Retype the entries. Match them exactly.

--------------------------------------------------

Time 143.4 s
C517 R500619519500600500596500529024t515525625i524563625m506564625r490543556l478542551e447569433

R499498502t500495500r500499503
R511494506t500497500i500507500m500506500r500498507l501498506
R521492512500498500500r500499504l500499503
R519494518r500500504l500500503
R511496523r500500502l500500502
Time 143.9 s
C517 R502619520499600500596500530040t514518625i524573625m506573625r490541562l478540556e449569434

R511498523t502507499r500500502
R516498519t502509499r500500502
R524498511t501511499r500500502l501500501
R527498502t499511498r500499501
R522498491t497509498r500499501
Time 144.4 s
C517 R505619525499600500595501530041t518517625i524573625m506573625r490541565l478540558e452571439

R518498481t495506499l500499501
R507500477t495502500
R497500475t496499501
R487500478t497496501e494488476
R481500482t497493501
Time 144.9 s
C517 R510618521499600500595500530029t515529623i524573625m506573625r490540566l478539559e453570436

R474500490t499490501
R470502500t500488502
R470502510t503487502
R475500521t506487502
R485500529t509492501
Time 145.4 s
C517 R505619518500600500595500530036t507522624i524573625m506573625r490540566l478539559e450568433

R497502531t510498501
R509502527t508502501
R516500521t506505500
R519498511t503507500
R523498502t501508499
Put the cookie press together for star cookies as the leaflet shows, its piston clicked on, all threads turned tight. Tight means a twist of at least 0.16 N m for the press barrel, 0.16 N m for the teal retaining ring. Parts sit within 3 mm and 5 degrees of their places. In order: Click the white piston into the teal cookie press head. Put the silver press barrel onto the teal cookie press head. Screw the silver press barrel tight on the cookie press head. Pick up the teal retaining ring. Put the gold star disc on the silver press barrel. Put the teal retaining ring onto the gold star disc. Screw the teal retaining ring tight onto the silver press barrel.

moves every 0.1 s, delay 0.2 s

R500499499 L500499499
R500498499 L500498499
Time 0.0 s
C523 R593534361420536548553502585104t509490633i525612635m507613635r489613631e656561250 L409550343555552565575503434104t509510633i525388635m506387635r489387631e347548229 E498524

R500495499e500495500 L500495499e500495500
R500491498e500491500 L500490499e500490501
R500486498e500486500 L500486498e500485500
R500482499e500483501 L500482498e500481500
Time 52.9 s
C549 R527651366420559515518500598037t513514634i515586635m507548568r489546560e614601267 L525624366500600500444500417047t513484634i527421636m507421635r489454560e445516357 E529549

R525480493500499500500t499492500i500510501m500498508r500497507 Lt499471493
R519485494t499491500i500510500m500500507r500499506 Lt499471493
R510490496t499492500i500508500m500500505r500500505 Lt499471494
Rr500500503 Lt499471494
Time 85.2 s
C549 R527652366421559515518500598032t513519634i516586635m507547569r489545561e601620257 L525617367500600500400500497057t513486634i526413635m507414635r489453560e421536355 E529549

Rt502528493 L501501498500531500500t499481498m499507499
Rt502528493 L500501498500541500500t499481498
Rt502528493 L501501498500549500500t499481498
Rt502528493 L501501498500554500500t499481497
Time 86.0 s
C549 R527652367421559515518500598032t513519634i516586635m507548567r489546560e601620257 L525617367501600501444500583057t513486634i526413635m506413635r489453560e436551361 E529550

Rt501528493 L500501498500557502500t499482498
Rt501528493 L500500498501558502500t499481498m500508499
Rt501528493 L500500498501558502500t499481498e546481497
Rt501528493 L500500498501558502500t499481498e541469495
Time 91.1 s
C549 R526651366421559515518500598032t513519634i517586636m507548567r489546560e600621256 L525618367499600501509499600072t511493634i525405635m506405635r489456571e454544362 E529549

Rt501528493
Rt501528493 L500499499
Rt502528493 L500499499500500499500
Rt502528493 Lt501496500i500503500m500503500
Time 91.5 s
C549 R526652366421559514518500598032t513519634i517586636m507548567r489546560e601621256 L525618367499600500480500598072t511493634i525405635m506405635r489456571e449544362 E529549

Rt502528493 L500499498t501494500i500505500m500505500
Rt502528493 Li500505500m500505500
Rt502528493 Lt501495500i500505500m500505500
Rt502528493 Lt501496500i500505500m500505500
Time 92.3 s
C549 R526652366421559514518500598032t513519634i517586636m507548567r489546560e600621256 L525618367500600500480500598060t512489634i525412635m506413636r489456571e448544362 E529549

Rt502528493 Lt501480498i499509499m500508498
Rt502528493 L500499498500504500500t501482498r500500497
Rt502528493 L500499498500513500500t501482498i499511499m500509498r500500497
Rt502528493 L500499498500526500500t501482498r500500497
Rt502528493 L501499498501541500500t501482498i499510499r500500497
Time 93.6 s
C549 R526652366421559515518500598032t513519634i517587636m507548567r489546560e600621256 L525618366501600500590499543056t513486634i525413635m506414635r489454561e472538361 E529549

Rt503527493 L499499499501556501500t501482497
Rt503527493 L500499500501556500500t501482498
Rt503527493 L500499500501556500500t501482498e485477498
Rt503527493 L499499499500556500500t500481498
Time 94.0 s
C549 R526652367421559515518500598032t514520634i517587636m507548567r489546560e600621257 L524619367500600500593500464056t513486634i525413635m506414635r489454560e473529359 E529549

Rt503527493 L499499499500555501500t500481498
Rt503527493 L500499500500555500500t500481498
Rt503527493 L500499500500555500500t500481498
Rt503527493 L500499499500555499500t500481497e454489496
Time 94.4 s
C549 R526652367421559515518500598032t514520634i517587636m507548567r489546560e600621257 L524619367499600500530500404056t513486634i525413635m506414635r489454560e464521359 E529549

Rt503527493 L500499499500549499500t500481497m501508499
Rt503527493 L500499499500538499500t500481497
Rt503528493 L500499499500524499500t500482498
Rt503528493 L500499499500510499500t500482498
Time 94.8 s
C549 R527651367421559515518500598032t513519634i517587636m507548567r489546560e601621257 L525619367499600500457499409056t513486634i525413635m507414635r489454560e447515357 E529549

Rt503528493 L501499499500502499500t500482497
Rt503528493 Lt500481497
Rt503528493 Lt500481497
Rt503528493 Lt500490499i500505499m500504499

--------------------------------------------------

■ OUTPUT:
Time 143.4 s
C517 R500619519500600500596500529024t515525625i524563625m506564625r490543556l478542551e447569433

R499498502t500495500r500499503
R511494506t500497500i500507500m500506500r500498507l501498506
R521492512500498500500r500499504l500499503
R519494518r500500504l500500503
R511496523r500500502l500500502
Time 143.9 s
C517 R502619520499600500596500530040t514518625i524573625m506573625r490541562l478540556e449569434

R511498523t502507499r500500502
R516498519t502509499r500500502
R524498511t501511499r500500502l501500501
R527498502t499511498r500499501
R522498491t497509498r500499501
Time 144.4 s
C517 R505619525499600500595501530041t518517625i524573625m506573625r490541565l478540558e452571439

R518498481t495506499l500499501
R507500477t495502500
R497500475t496499501
R487500478t497496501e494488476
R481500482t497493501
Time 144.9 s
C517 R510618521499600500595500530029t515529623i524573625m506573625r490540566l478539559e453570436

R474500490t499490501
R470502500t500488502
R470502510t503487502
R475500521t506487502
R485500529t509492501
Time 145.4 s
C517 R505619518500600500595500530036t507522624i524573625m506573625r490540566l478539559e450568433

R497502531t510498501
R509502527t508502501
R516500521t506505500
R519498511t503507500
R523498502t501508499
Put the cookie press together for star cookies as the leaflet shows, its piston clicked on, all threads turned tight. Tight means a twist of at least 0.16 N m for the press barrel, 0.16 N m for the teal retaining ring. Parts sit within 3 mm and 5 degrees of their places. In order: Click the white piston into the teal cookie press head. Put the silver press barrel onto the teal cookie press head. Screw the silver press barrel tight on the cookie press head. Pick up the teal retaining ring. Put the gold star disc on the silver press barrel. Put the teal retaining ring onto the gold star disc. Screw the teal retaining ring tight onto the silver press barrel.

moves every 0.1 s, delay 0.2 s

R500499499 L500499499
R500498499 L500498499
Time 0.0 s
C523 R593534361420536548553502585104t509490633i525612635m507613635r489613631e656561250 L409550343555552565575503434104t509510633i525388635m506387635r489387631e347548229 E498524

R500495499e500495500 L500495499e500495500
R500491498e500491500 L500490499e500490501
R500486498e500486500 L500486498e500485500
R500482499e500483501 L500482498e500481500
Time 52.9 s
C549 R527651366420559515518500598037t513514634i515586635m507548568r489546560e614601267 L525624366500600500444500417047t513484634i527421636m507421635r489454560e445516357 E529549

R525480493500499500500t499492500i500510501m500498508r500497507 Lt499471493
R519485494t499491500i500510500m500500507r500499506 Lt499471493
R510490496t499492500i500508500m500500505r500500505 Lt499471494
Rr500500503 Lt499471494
Time 85.2 s
C549 R527652366421559515518500598032t513519634i516586635m507547569r489545561e601620257 L525617367500600500400500497057t513486634i526413635m507414635r489453560e421536355 E529549

Rt502528493 L501501498500531500500t499481498m499507499
Rt502528493 L500501498500541500500t499481498
Rt502528493 L501501498500549500500t499481498
Rt502528493 L501501498500554500500t499481497
Time 86.0 s
C549 R527652367421559515518500598032t513519634i516586635m507548567r489546560e601620257 L525617367501600501444500583057t513486634i526413635m506413635r489453560e436551361 E529550

Rt501528493 L500501498500557502500t499482498
Rt501528493 L500500498501558502500t499481498m500508499
Rt501528493 L500500498501558502500t499481498e546481497
Rt501528493 L500500498501558502500t499481498e541469495
Time 91.1 s
C549 R526651366421559515518500598032t513519634i517586636m507548567r489546560e600621256 L525618367499600501509499600072t511493634i525405635m506405635r489456571e454544362 E529549

Rt501528493
Rt501528493 L500499499
Rt502528493 L500499499500500499500
Rt502528493 Lt501496500i500503500m500503500
Time 91.5 s
C549 R526652366421559514518500598032t513519634i517586636m507548567r489546560e601621256 L525618367499600500480500598072t511493634i525405635m506405635r489456571e449544362 E529549

Rt502528493 L500499498t501494500i500505500m500505500
Rt502528493 Li500505500m500505500
Rt502528493 Lt501495500i500505500m500505500
Rt502528493 Lt501496500i500505500m500505500
Time 92.3 s
C549 R526652366421559514518500598032t513519634i517586636m507548567r489546560e600621256 L525618367500600500480500598060t512489634i525412635m506413636r489456571e448544362 E529549

Rt502528493 Lt501480498i499509499m500508498
Rt502528493 L500499498500504500500t501482498r500500497
Rt502528493 L500499498500513500500t501482498i499511499m500509498r500500497
Rt502528493 L500499498500526500500t501482498r500500497
Rt502528493 L501499498501541500500t501482498i499510499r500500497
Time 93.6 s
C549 R526652366421559515518500598032t513519634i517587636m507548567r489546560e600621256 L525618366501600500590499543056t513486634i525413635m506414635r489454561e472538361 E529549

Rt503527493 L499499499501556501500t501482497
Rt503527493 L500499500501556500500t501482498
Rt503527493 L500499500501556500500t501482498e485477498
Rt503527493 L499499499500556500500t500481498
Time 94.0 s
C549 R526652367421559515518500598032t514520634i517587636m507548567r489546560e600621257 L524619367500600500593500464056t513486634i525413635m506414635r489454560e473529359 E529549

Rt503527493 L499499499500555501500t500481498
Rt503527493 L500499500500555500500t500481498
Rt503527493 L500499500500555500500t500481498
Rt503527493 L500499499500555499500t500481497e454489496
Time 94.4 s
C549 R526652367421559515518500598032t514520634i517587636m507548567r489546560e600621257 L524619367499600500530500404056t513486634i525413635m506414635r489454560e464521359 E529549

Rt503527493 L500499499500549499500t500481497m501508499
Rt503527493 L500499499500538499500t500481497
Rt503528493 L500499499500524499500t500482498
Rt503528493 L500499499500510499500t500482498
Time 94.8 s
C549 R527651367421559515518500598032t513519634i517587636m507548567r489546560e601621257 L525619367499600500457499409056t513486634i525413635m507414635r489454560e447515357 E529549

Rt503528493 L501499499500502499500t500482497
Rt503528493 Lt500481497
Rt503528493 Lt500481497
Rt503528493 Lt500490499i500505499m500504499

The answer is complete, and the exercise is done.